Lompat ke isi

Aktivisme media

Dari Wikipedia bahasa Indonesia, ensiklopedia bebas
Para demonstran Occupy Wall Street, gerakan protes kepada pemerintah di Zuccotti Park, sedang menggunakan laptop mereka

Aktivisme media adalah kategori aktivisme yang luas yang memanfaatkan media dan teknologi komunikasi untuk gerakan sosial dan gerakan politik. Metode aktivisme media termasuk menerbitkan berita di situs web, membuat konten investigasi, menyebarkan informasi tentang protes, hingga mengatur kampanye. Aktivisme media digunakan untuk berbagai macam tujuan.
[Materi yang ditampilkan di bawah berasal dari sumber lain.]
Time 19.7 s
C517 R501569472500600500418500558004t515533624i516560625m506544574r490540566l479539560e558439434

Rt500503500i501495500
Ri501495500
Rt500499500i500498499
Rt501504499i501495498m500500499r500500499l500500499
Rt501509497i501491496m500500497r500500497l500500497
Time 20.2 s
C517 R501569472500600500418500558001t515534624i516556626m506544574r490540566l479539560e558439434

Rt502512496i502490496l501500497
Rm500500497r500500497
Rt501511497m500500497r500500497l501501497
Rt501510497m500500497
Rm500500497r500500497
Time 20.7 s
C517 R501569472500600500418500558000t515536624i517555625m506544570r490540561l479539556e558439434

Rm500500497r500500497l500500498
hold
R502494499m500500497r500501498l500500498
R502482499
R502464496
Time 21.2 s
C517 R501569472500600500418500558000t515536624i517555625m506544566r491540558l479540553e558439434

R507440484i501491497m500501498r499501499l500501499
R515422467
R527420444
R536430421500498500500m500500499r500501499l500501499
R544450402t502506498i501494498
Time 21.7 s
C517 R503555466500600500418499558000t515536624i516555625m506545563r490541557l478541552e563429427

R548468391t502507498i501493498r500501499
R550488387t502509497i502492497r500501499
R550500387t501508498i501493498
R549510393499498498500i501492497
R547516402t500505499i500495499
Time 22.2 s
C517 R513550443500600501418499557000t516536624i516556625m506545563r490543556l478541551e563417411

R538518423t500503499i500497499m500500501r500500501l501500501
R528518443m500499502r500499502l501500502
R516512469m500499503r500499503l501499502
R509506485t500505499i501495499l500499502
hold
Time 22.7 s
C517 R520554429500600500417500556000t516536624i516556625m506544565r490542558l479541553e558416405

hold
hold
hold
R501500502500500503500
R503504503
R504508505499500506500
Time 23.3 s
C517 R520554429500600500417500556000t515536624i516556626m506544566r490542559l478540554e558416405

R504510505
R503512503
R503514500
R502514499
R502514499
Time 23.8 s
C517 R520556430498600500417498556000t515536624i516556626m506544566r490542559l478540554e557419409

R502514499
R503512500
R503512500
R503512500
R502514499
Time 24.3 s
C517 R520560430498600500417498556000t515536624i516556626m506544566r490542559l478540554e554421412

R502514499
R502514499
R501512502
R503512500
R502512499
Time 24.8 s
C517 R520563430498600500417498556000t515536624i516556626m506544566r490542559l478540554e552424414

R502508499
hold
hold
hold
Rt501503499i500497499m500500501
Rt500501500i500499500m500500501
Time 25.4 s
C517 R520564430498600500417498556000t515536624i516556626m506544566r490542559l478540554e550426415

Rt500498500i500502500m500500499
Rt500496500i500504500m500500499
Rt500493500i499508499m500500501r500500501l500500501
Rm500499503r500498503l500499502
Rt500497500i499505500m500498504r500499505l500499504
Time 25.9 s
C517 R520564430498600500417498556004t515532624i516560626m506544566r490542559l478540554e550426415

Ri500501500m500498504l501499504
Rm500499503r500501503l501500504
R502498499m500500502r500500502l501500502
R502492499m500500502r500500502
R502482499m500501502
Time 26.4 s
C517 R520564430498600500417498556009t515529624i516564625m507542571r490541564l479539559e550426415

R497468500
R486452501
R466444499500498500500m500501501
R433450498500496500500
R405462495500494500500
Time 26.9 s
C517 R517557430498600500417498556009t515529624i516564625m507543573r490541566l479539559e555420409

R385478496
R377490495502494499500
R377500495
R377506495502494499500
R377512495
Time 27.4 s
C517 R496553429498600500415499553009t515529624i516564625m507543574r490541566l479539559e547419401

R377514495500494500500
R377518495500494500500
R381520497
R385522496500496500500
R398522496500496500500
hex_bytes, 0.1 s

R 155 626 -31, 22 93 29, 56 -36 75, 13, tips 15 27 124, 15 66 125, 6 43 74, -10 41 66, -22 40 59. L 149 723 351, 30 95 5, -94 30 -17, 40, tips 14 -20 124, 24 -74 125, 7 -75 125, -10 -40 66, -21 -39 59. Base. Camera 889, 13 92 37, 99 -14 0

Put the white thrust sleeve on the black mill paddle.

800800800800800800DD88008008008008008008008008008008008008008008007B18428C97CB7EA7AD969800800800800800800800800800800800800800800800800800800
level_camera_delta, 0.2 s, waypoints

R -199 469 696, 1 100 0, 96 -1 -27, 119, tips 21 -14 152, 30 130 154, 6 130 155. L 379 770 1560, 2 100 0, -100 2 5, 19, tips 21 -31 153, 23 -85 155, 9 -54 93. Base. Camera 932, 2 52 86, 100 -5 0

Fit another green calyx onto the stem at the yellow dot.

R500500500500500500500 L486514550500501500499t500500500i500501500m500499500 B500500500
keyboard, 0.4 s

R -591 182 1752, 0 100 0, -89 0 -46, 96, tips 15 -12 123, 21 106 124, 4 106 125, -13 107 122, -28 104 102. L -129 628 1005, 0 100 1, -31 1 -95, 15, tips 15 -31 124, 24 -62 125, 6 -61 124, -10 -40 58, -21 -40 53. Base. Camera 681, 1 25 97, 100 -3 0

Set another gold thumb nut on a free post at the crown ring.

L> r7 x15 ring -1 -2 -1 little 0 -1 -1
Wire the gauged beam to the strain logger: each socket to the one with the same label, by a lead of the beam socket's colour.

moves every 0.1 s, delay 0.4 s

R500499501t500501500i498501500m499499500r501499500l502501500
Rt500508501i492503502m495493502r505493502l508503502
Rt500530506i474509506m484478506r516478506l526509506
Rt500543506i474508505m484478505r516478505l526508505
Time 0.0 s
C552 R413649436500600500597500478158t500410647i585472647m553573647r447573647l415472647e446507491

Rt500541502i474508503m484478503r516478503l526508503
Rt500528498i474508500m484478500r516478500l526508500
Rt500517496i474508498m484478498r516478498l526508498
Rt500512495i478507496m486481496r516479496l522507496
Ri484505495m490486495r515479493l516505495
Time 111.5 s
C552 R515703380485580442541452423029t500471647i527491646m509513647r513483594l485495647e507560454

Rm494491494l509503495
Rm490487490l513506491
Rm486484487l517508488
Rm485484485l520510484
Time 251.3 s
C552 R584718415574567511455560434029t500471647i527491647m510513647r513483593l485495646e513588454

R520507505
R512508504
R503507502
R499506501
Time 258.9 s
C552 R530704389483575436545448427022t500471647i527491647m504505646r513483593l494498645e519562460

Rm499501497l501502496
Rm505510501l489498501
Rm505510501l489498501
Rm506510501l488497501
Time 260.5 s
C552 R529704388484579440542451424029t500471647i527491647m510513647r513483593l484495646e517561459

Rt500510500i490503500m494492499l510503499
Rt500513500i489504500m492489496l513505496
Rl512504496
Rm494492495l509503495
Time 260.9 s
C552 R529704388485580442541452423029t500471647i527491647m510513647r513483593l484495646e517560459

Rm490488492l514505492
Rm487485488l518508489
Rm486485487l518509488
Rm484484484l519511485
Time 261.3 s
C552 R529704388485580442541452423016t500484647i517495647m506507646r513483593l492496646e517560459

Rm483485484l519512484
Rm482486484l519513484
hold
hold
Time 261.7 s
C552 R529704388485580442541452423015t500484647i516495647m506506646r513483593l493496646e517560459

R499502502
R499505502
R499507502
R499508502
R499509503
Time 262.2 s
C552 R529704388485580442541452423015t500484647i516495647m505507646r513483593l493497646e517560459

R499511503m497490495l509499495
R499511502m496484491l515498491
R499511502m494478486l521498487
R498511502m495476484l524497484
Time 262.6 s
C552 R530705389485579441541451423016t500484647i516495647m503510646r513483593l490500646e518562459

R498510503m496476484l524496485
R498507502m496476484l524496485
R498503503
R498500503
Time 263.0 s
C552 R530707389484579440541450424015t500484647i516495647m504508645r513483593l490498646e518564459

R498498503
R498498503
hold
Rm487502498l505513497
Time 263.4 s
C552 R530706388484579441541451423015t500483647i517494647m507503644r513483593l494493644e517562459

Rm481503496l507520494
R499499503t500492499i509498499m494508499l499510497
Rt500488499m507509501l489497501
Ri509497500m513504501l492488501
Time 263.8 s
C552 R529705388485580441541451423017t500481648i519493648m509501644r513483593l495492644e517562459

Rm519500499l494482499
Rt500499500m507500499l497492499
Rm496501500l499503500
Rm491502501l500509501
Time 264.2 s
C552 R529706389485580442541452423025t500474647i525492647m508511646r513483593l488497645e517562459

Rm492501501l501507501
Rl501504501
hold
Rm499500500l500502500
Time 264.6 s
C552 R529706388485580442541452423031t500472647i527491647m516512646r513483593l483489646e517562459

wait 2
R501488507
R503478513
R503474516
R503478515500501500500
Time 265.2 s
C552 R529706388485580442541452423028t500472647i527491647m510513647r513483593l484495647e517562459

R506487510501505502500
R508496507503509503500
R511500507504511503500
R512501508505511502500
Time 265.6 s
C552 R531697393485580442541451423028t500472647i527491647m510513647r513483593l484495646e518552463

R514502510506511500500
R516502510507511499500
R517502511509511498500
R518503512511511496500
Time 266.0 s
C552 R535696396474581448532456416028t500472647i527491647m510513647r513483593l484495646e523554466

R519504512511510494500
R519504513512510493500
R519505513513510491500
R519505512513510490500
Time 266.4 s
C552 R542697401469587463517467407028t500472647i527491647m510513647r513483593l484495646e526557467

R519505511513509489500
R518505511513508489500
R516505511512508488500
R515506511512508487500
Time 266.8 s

Media sosial sering kali menjadi alat bagi para aktivis akar rumput dan anarkis untuk menyebarkan informasi yang tidak tersedia di media arus utama atau untuk membagikan berita yang disensor.[1] Bentuk-bentuk tertentu dari peretasan bermotif politik dan kampanye berbasis internet juga dianggap sebagai aktivisme media. Biasanya, tujuan aktivisme media adalah untuk menyebarkan kesadaran melalui komunikasi media yang terkadang mengarah pada tindakan.[2]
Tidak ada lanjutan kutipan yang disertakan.